Persistent Memory On Power Systems And Its Validation
Persistent memory on POWER systems and its validation
Introduction:
This is a blog on how validation of persistent memory/storage class memory(SCM) has evolved over a period of time on POWER architecture. Validating a SCM typically needs a persistence memory device to operate on. But more often than not devices are not production-ready and gets delayed due to various external factors. It becomes probable for both development and test to have a simulation to get together the software pieces required before the harware actually arrives.
The following config options are required for PMEM support
CONFIG_ZONE_DEVICE=y
CONFIG_MEMORY_HOTPLUG=y
CONFIG_MEMORY_HOTREMOVE=y
CONFIG_TRANSPARENT_HUGEPAGE=y
CONFIG_ACPI_NFIT=m
CONFIG_X86_PMEM_LEGACY=m
CONFIG_OF_PMEM=m
CONFIG_LIBNVDIMM=m
CONFIG_BLK_DEV_PMEM=m
CONFIG_BTT=y
CONFIG_NVDIMM_PFN=y
CONFIG_NVDIMM_DAX=y
CONFIG_FS_DAX=y
CONFIG_DAX=y
CONFIG_DEV_DAX=m
CONFIG_DEV_DAX_PMEM=m
CONFIG_DEV_DAX_KMEM=m
In x86 world, the kernel had support to emulate primary memory of the system to be treated as Persistent memory through a boot-time parameter memmap
With enabling few config options required for SCM, this was possible.
Hence, the first piece to start with was qemu which had needed functionalities. With the help of few pathes to qemu which introduced papr_scm
module, this was achieved. Introduction of a new memory model “nvdimm”, enabled to get a new custom qemu binary with fake SCM support.
<memory model='nvdimm' access='shared'>
<source>
<path>/tmp/nvdimm</path>
</source>
<target>
<size unit='KiB'>1048576</size>
<label>
<size unit='KiB'>4096</size>
</label>
</target>
<address type='dimm' slot='0'/>
</memory>
This allowed to uncover early defects on a new architecture.
Meanwhile, due to further delay in hardware parallel work was in progress provide a DRAM as persistent memory on a para-virtualized hardware such as pHYP based PowerVM. This was eventually called virtual PMEM(vPMEM).

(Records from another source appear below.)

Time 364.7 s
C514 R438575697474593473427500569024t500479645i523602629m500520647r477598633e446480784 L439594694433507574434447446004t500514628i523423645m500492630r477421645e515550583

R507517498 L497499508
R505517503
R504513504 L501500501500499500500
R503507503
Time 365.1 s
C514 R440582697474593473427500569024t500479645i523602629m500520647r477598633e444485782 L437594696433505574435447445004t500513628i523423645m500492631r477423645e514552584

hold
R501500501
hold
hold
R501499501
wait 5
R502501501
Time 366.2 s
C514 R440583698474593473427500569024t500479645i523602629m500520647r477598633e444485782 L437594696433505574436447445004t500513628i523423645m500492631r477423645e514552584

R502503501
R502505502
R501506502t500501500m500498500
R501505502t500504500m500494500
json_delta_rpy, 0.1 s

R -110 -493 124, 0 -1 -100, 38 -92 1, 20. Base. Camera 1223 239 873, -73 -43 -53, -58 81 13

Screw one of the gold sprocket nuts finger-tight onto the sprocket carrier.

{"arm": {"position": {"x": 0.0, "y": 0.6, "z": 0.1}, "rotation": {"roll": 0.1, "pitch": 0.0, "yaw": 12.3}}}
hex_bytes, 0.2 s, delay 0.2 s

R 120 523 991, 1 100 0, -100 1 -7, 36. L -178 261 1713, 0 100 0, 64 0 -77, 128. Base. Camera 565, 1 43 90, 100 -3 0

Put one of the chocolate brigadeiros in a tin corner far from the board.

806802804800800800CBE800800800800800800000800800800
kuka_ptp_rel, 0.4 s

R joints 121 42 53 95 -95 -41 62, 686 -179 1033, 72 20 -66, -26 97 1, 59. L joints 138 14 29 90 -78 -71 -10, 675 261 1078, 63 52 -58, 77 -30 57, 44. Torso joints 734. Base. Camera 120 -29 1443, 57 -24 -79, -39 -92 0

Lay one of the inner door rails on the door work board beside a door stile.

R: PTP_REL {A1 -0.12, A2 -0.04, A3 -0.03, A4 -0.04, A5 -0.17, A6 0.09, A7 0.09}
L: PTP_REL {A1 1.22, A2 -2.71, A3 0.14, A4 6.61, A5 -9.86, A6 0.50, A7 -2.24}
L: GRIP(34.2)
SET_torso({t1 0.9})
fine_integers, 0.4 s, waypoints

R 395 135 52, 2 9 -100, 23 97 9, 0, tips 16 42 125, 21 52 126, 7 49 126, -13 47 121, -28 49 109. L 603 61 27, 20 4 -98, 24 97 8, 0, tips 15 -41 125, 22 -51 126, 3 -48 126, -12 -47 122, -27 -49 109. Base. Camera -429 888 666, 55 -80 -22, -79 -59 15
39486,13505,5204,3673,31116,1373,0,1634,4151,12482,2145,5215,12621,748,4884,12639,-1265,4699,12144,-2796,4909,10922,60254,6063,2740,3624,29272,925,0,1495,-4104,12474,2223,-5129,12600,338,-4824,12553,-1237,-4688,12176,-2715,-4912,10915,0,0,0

It had its own advantage and disadvantage due to obvious reasons. Thorugh hypervisor and firmware patches, it was made persistent across a logical partition reboot on para virtualized environment.
The system resources are split into memory pools to be used as PMEM regions at OS level. This pooled regions are allocated to logical partitions according to the need. That is eventually passed on to OS level through dynamic device tree entries at boot time. These can be viewed at the OS level by the userspace utility called ndctl
# ndctl list -R
[
{
"dev":"region1",
"size":67108864000,
"available_size":67108864000,
"max_available_extent":67108864000,
"type":"pmem",
"iset_id":877526644077441543,
"persistence_domain":"unknown"
},
{
"dev":"region0",
"size":53687091200,
"available_size":53687091200,
"max_available_extent":53687091200,
"type":"pmem",
"iset_id":8243633388223968796,
"persistence_domain":"unknown"
}
]
Quite a number of new test scenarios were introduced at OS level to test the stack. In a couple of months time, a lot of bug fixes and new feature implementations we were ready to roll out. Once kernel was ready, we started to use a NVDIMM-N card on a OPAL based PowerNV environment. Though the kernel code base is same to handle pmem devices, a new driver had to be enabled to talk to hypervisor on a OPAL environment. This driver was named of_pmem
owing to open firmware on OPAL systems. NVDIMM-N was a legacy harware and supports single namespace per region. This was handled at a test case level.
The following tests were enabled upstream to uncover defects. These automated tests can be found here. These are tests based on avocado framework. You can choose to take a look at PMEM library providing basic command ndctl functionality. Using this API, a set of tests these test cases cover
- All supported ndctl options including
- Single and multiple, at region and namespace level
- create
- destroy
- enable
- disable
- Supported modes (raw, sector(BTT), fsdax and devdax)
- Supported memory maps (only for fsdax and devdax)
- Numa associativity
- Single and multiple, at region and namespace level
-
xfstest test using pmem devices as block devices to find any filesystem specific issues on fsdax/sector modes.
-
FIO stressors
-
HTX stressors
- Few selftest from ndctl source
To setup and run these tests using avocado framework, tests repository can be leveraged here. This installs latest avocado on the host and runs the provided test config.
1. git clone https://github.com/open-power-host-os/tests/
2. cd tests
3. create a config with following content config/tests/host/nvdimm.cfg
avocado-misc-tests/memory/ndctl_selftest.py
avocado-misc-tests/memory/ndctl.py avocado-misc-tests/memory/ndctl.py.data/ndctl.yaml "--mux-filter-out /run/config/mode_types"
avocado-misc-tests/fs/xfstests.py avocado-misc-tests/fs/xfstests.py.data/nvdimm.yaml
avocado-misc-tests/fs/xfstests.py avocado-misc-tests/fs/xfstests.py.data/nvdimm_log.yaml
avocado-misc-tests/io/disk/fiotest.py avocado-misc-tests/io/disk/fiotest.py.data/fio-pmem.yaml
avocado-misc-tests/generic/htx_test.py avocado-misc-tests/generic/htx_test.py.data/htx_pmem.yaml "--execution-order tests-per-variant"
4. python avocado-setup.py --install-deps
5. python avocado-setup.py --run-suite host_nvdimm
Note: HTX tests have dependencies on custom rpms and hence cannot be included without a valid rpm.
Thanks for reading this blog!! Hope you enjoyed it!!